Source code for RascalC.post_process.auto

from typing import Iterable, Callable, Literal
import os
from glob import glob
from re import fullmatch
from warnings import warn
from ..interface import indices_corr_all
from ..raw_covariance_matrices import collect_raw_covariance_matrices
from ..convergence_check_extra import convergence_check_extra
from .default import post_process_default
from .default_multi import post_process_default_multi
from .jackknife import post_process_jackknife
from .jackknife_multi import post_process_jackknife_multi
from .legendre import post_process_legendre
from .legendre_multi import post_process_legendre_multi
from .legendre_mix_jackknife import post_process_legendre_mix_jackknife



[docs]
def post_process_auto(file_root: str, out_dir: str | None = None, skip_s_bins: int | tuple[int, int] = 0, skip_l: int = 0, tracer: Literal[1, 2] = 1, n_samples: None | int | Iterable[int] | Iterable[bool] = None, shot_noise_rescaling1: float = 1, shot_noise_rescaling2: float = 1, print_function: Callable[[str], None] = print, extra_convergence_check: bool = True, jackknife: bool | None = None, legendre: bool | None = None, two_tracers: bool | None = None, n_r_bins: int | None = None, n_mu_bins: int | None = None, n_jack: int | None = None, max_l: int | None = None) -> dict[str]:
    r"""
    Automatic but highly customizable post-processing interface. Designed to work with the :func:`RascalC.run_cov` outputs.

        - By default, this function guesses jackknife pipeline and the covariance binning mode by the output directory contents, but you can also specify some or all of these regimes via optional arguments.
        - Note that ``skip_s_bins`` and ``skip_l`` are not auto-determined, so by default no bins are be skipped even if they were cut in :func:`RascalC.run_cov`.

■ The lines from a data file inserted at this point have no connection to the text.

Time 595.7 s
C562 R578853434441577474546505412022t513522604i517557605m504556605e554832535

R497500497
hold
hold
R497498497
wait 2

    Do not run this (or any other post-processing function/script) while the main RascalC computation is running — this may delete the output directory and cause the code to crash.

    Parameters
    ----------
    file_root : string
        Path to the RascalC (:func:`RascalC.run_cov`) output directory.
        This is the only necessary argument. If no others are provided, jackknife pipeline and the covariance binning mode will be determined automatically. The result should match the :func:`RascalC.run_cov` setup (except non-zero ``skip_s_bins`` and ``skip_l``, which are not auto-determined).

    out_dir : string | None
        (Optional) path to the directory in which the post-processing results should be saved. If None (default), is set to ``file_root``. Empty string means the current working directory.
        We advise to use different output directories for different post-processing options.

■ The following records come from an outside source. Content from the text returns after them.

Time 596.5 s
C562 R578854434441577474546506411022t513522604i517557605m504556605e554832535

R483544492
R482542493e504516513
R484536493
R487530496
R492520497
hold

    skip_s_bins : integer or tuple of two integers
        (Optional) removal of some radial bins.
        First (or the only) number sets the number of radial/separation bins to skip from the beginning.
        Second number (if provided) sets the number of radial/separation bins to skip from the end.
        By default, no bins are skipped.

    skip_l : integer
        (Optional) number of higher multipoles to skip (from the end).

    tracer : 1 or 2
        (Optional) if the RascalC output directory contains two-tracer results, ``tracer = 2`` together with ``two_tracers = False`` allows to select the second tracer for single-tracer post-processing.

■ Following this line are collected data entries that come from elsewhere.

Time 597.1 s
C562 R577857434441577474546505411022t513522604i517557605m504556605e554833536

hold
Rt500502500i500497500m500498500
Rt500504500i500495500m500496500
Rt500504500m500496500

    n_samples : None, integer, array/list/tuple/etc of integers or boolean values
        (Optional) selection of RascalC subsamples (independent realizations of Monte-Carlo integrals).
        
            - If None, use all (default).
            - If an integer, use the given number of samples from the beginning.
            - If an array/list/tuple/etc of integers, it will be used as a NumPy index array.
            - If an array/list/tuple/etc of boolean, it will be used as a NumPy boolean array mask.

    shot_noise_rescaling1 : float
        (Optional) shot-noise rescaling value for the first tracer (default 1).
        In jackknife mode, the shot-noise rescaling value is auto-determined, so this parameter has no effect.

    shot_noise_rescaling2 : float
        (Optional) shot-noise rescaling value for the second tracer only in multi-tracer mode (default 1).
        In jackknife mode, the shot-noise rescaling value is auto-determined, so this parameter has no effect.
    
    print_function : Callable
        (Optional) custom function to use for printing. Default is ``print``.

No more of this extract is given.